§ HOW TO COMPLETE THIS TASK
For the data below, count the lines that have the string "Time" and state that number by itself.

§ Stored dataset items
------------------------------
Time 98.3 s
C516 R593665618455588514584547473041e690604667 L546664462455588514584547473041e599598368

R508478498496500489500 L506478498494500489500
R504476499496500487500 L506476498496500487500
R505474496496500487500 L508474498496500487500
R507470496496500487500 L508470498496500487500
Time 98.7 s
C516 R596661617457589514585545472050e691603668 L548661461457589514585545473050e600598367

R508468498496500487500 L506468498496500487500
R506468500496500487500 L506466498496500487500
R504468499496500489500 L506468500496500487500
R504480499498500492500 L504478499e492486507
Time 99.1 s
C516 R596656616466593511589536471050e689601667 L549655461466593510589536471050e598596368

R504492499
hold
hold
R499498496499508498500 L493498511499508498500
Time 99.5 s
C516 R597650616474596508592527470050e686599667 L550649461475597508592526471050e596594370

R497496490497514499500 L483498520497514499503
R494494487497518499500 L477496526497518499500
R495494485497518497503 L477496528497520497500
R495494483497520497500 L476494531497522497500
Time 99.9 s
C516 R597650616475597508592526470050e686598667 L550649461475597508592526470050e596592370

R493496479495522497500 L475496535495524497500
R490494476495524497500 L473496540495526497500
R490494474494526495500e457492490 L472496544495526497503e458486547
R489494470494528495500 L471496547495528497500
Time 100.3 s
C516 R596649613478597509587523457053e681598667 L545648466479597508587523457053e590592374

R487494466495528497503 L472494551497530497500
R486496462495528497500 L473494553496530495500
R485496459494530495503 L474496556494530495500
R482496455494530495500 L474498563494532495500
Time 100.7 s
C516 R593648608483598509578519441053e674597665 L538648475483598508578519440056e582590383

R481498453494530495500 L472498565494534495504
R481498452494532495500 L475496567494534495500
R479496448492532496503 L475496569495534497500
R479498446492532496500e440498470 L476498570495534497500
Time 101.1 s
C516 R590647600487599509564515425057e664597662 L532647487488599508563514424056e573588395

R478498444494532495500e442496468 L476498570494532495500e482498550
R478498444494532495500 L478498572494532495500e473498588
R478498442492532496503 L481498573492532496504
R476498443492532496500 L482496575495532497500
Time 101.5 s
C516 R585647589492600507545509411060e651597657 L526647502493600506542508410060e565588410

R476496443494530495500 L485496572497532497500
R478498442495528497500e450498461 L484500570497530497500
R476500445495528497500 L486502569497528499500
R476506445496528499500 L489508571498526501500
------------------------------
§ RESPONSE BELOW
9